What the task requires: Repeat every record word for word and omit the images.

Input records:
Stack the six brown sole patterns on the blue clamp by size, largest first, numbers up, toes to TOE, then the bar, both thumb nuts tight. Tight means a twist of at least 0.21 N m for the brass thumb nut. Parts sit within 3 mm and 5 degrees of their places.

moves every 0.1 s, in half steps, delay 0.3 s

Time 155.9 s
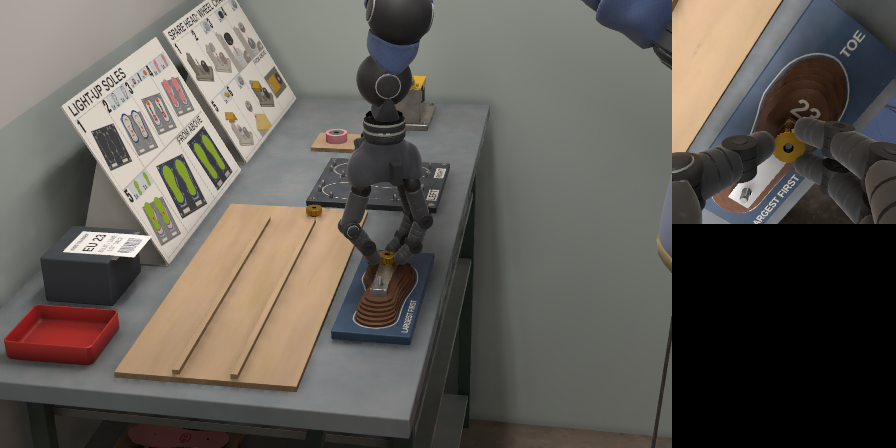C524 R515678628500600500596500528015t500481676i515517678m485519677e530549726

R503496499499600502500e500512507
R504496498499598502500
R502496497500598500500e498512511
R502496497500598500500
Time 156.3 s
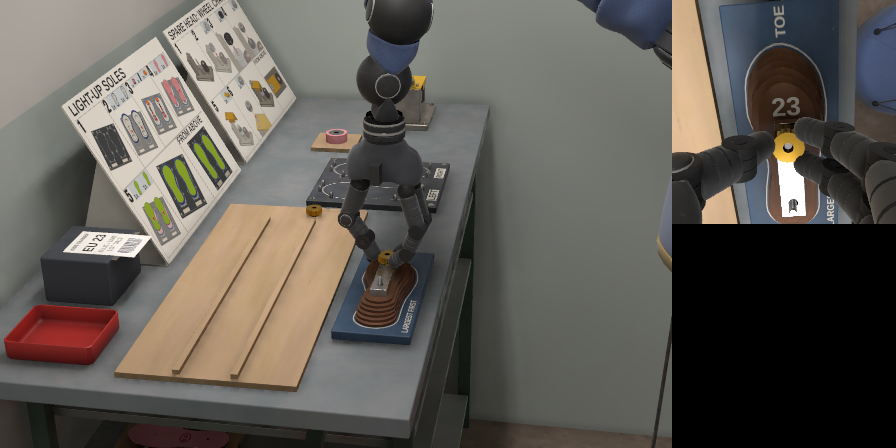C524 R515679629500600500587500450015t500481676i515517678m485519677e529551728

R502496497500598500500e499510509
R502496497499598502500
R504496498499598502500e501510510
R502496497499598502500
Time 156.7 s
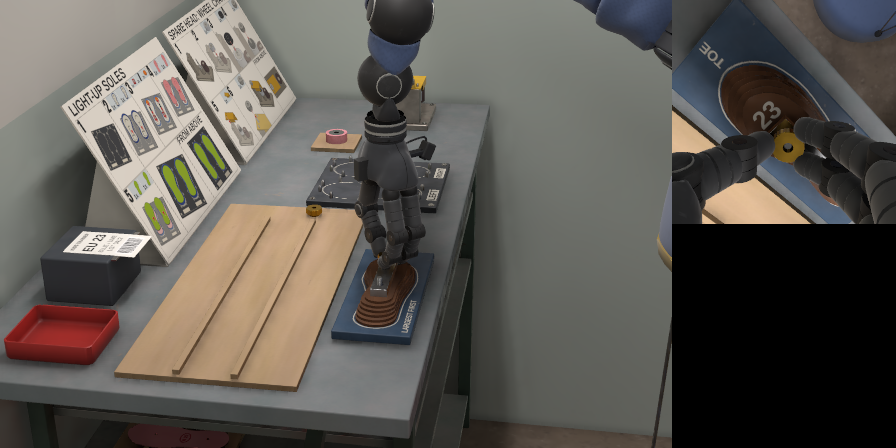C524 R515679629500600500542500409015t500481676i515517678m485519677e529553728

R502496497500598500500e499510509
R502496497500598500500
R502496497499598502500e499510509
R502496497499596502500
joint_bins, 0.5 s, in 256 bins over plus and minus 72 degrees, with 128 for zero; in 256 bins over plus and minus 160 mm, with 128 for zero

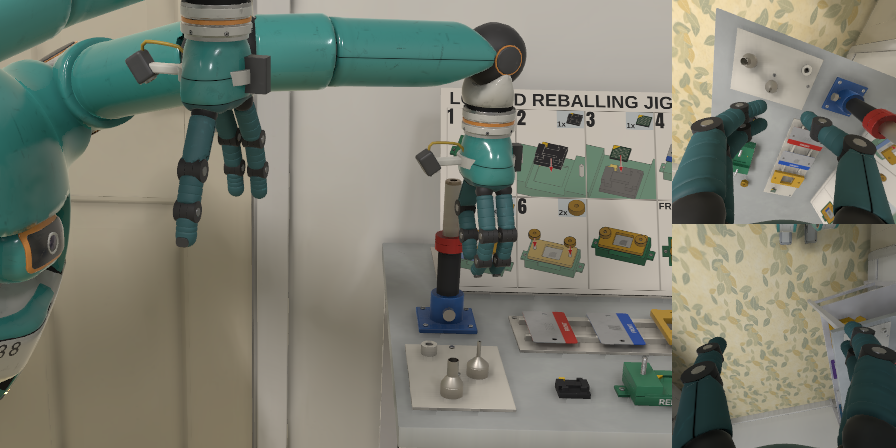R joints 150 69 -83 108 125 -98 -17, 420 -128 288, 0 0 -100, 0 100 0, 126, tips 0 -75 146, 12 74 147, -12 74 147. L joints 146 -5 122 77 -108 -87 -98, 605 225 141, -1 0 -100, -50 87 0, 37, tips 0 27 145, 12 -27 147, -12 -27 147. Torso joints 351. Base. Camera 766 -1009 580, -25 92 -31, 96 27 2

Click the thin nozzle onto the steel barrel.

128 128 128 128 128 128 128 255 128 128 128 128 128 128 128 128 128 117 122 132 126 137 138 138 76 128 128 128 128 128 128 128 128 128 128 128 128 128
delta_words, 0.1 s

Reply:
Stack the six brown sole patterns on the blue clamp by size, largest first, numbers up, toes to TOE, then the bar, both thumb nuts tight. Tight means a twist of at least 0.21 N m for the brass thumb nut. Parts sit within 3 mm and 5 degrees of their places.

moves every 0.1 s, in half steps, delay 0.3 s

Time 155.9 s
C524 R515678628500600500596500528015t500481676i515517678m485519677e530549726

R503496499499600502500e500512507
R504496498499598502500
R502496497500598500500e498512511
R502496497500598500500
Time 156.3 s
C524 R515679629500600500587500450015t500481676i515517678m485519677e529551728

R502496497500598500500e499510509
R502496497499598502500
R504496498499598502500e501510510
R502496497499598502500
Time 156.7 s
C524 R515679629500600500542500409015t500481676i515517678m485519677e529553728

R502496497500598500500e499510509
R502496497500598500500
R502496497499598502500e499510509
R502496497499596502500
joint_bins, 0.5 s, in 256 bins over plus and minus 72 degrees, with 128 for zero; in 256 bins over plus and minus 160 mm, with 128 for zero

R joints 150 69 -83 108 125 -98 -17, 420 -128 288, 0 0 -100, 0 100 0, 126, tips 0 -75 146, 12 74 147, -12 74 147. L joints 146 -5 122 77 -108 -87 -98, 605 225 141, -1 0 -100, -50 87 0, 37, tips 0 27 145, 12 -27 147, -12 -27 147. Torso joints 351. Base. Camera 766 -1009 580, -25 92 -31, 96 27 2

Click the thin nozzle onto the steel barrel.

128 128 128 128 128 128 128 255 128 128 128 128 128 128 128 128 128 117 122 132 126 137 138 138 76 128 128 128 128 128 128 128 128 128 128 128 128 128
delta_words, 0.1 s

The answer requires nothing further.